Accurately Estimating Unreported Infections using Information Theory
Jiaming Cui, Bijaya Adhikari, Arash Haddadan, A S M Ahsan-Ul Haque, Jilles Vreeken, Anil Vullikanti, B. Aditya Prakash
TL;DR
This work tackles the challenge of estimating unreported infections in epidemics by introducing MdlInfer, an information-theoretic approach that operates on top of traditional ODE-based epidemiological models. Framed through Minimum Description Length, it seeks the model $\text{Model}=(D,\Theta',\hat{\Theta})$ that minimizes the total description length $L(D,\Theta',\hat{\Theta})+L(D_{\mathrm{reported}}|D,\Theta',\hat{\Theta})$, thereby jointly estimating the total infections $D$ and a candidate reported rate $\alpha_{\mathrm{reported}}'$. Through two-step optimization (first estimating $\alpha_{\mathrm{reported}}^*$ and then solving for $D^*$), MdlInfer achieves total infection estimates closer to serological benchmarks and improves forecasting of reported infections and symptomatic-rate trends across SAPHIRE and SEIR+HD models. The method also enables counterfactual non-pharmaceutical interventions and emphasizes that NPIs targeting asymptomatic/presymptomatic transmission are essential for effective epidemic control.
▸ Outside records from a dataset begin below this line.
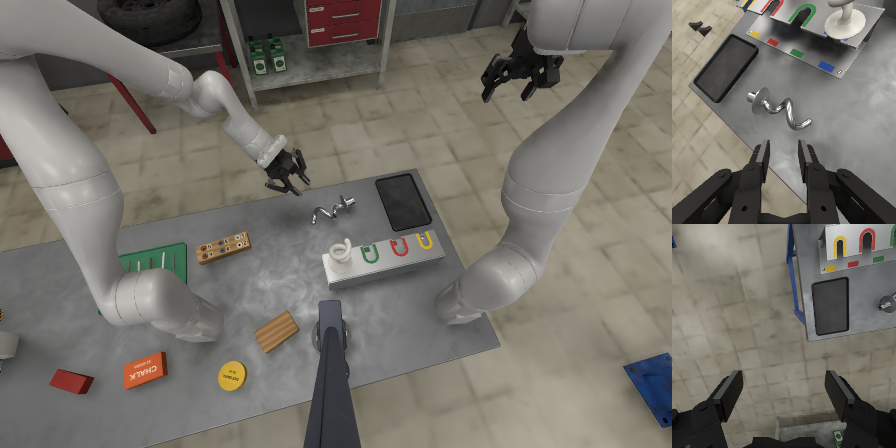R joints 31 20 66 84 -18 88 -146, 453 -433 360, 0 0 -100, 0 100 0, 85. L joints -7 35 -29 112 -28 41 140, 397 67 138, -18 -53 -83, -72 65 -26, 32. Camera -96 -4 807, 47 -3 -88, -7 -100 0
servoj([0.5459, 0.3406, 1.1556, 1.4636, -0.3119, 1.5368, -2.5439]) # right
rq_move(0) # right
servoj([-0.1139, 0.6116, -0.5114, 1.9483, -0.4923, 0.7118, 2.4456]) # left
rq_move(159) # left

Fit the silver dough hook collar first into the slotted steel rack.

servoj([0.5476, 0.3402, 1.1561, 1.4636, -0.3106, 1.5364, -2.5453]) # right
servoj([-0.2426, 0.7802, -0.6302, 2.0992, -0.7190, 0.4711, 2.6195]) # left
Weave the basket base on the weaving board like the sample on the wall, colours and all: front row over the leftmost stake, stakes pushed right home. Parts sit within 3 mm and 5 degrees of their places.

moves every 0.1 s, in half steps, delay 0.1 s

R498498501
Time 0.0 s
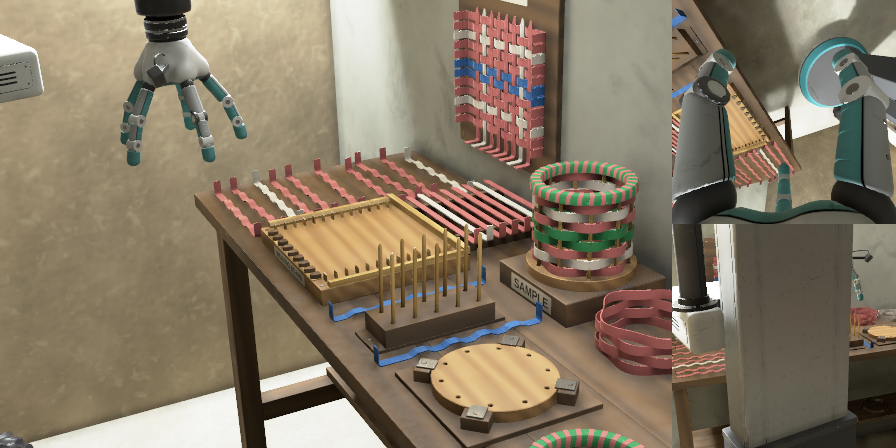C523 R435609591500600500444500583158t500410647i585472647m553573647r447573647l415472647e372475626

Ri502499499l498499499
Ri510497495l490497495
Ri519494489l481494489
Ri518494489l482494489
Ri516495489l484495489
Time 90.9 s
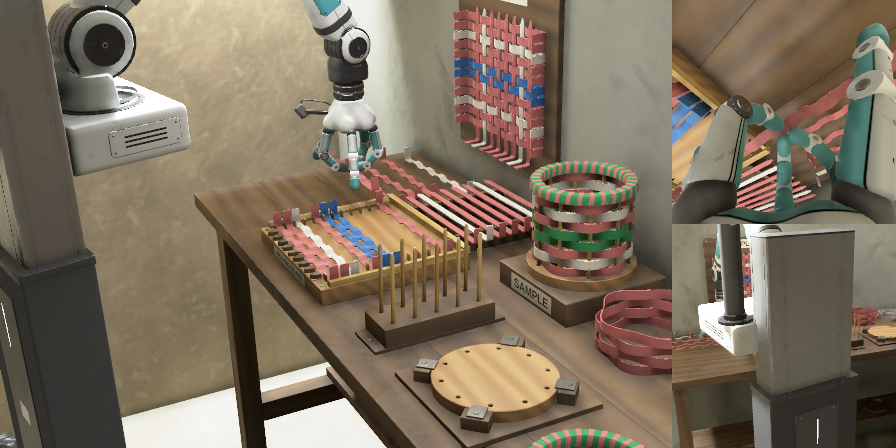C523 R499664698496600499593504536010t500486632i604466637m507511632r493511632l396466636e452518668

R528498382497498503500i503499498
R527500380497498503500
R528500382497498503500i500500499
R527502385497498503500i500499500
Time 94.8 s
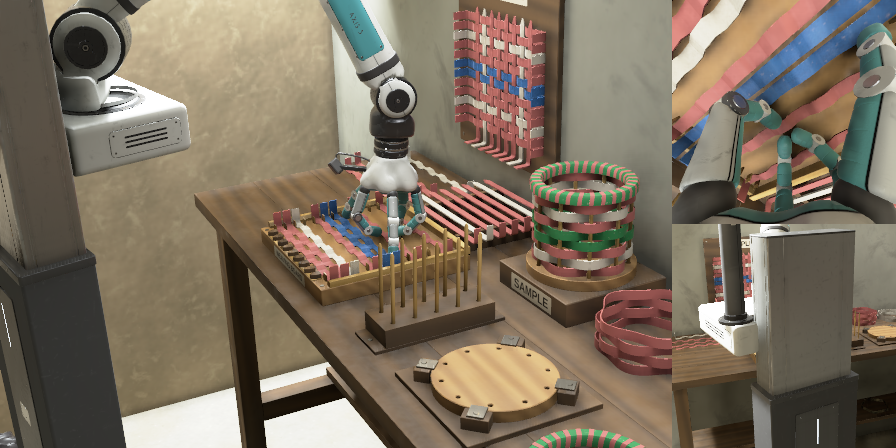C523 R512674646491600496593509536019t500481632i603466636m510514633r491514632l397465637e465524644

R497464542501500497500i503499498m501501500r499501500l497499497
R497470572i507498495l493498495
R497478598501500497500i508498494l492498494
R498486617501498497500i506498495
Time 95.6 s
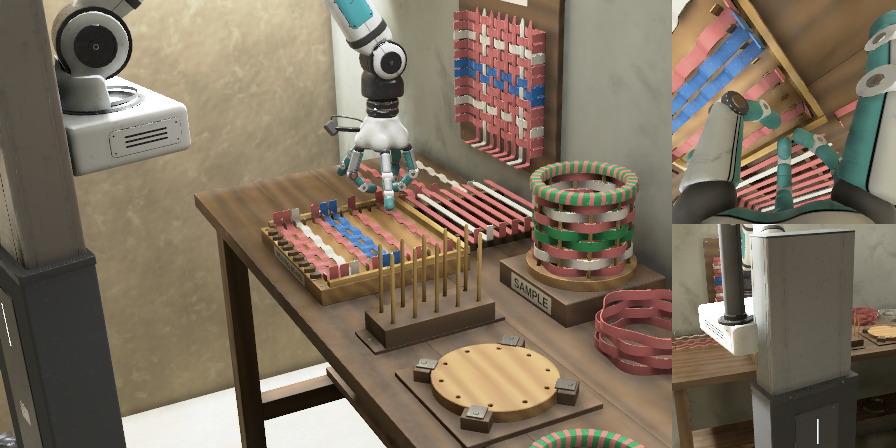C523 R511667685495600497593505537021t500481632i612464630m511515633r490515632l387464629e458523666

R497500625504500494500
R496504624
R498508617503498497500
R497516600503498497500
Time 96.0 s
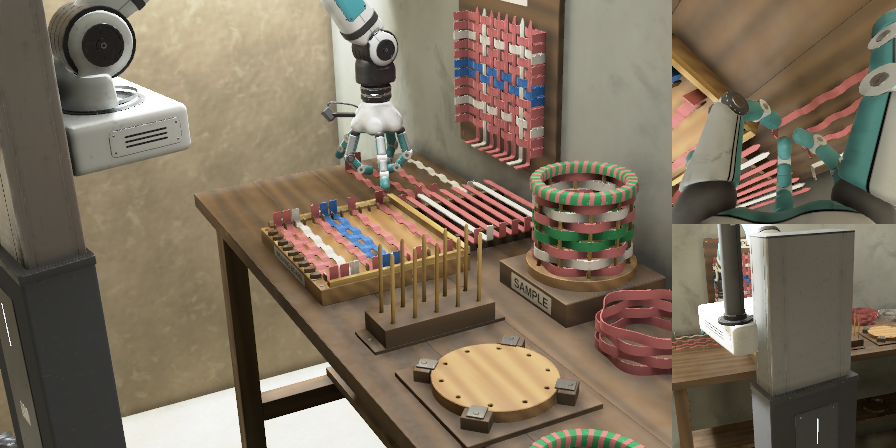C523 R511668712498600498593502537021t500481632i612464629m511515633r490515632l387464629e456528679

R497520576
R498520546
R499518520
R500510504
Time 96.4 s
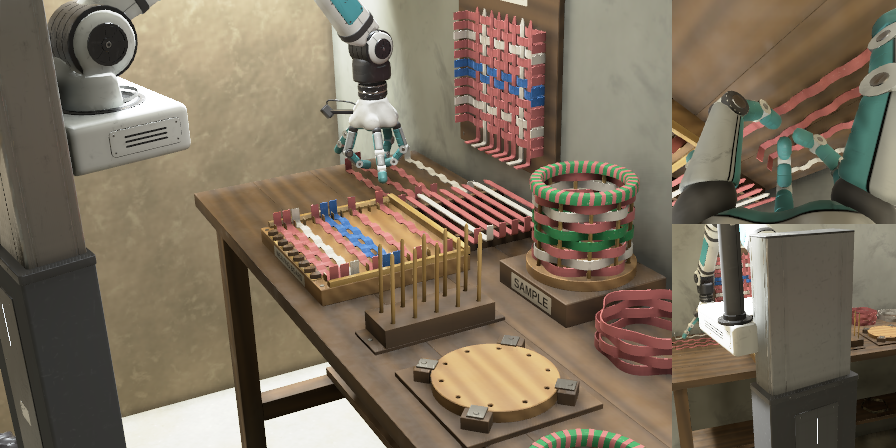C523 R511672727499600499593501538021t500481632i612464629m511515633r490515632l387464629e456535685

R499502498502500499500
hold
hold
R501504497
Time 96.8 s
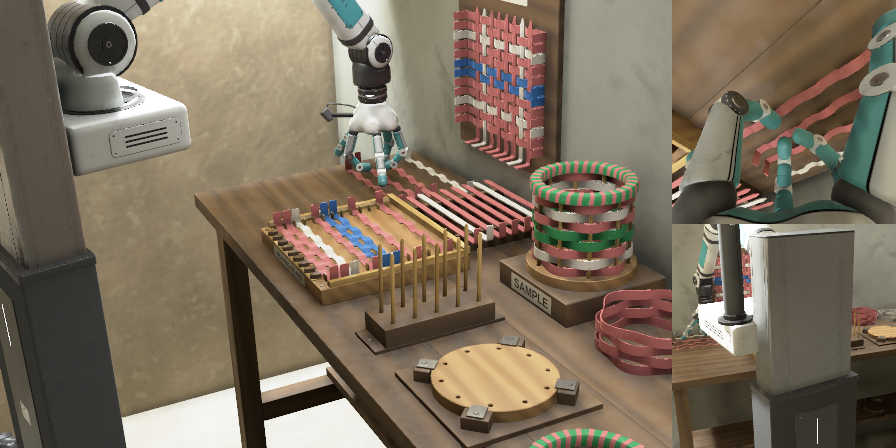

Overall, MdlInfer provides a principled, generalizable framework for enhanced epidemic modeling with potential broad applicability beyond COVID-19.
Abstract
One of the most significant challenges in combating against the spread of infectious diseases was the difficulty in estimating the true magnitude of infections. Unreported infections could drive up disease spread, making it very hard to accurately estimate the infectivity of the pathogen, therewith hampering our ability to react effectively. Despite the use of surveillance-based methods such as serological studies, identifying the true magnitude is still challenging. This paper proposes an information theoretic approach for accurately estimating the number of total infections. Our approach is built on top of Ordinary Differential Equations (ODE) based models, which are commonly used in epidemiology and for estimating such infections. We show how we can help such models to better compute the number of total infections and identify the parametrization by which we need the fewest bits to describe the observed dynamics of reported infections. Our experiments on COVID-19 spread show that our approach leads to not only substantially better estimates of the number of total infections but also better forecasts of infections than standard model calibration based methods. We additionally show how our learned parametrization helps in modeling more accurate what-if scenarios with non-pharmaceutical interventions. Our approach provides a general method for improving epidemic modeling which is applicable broadly.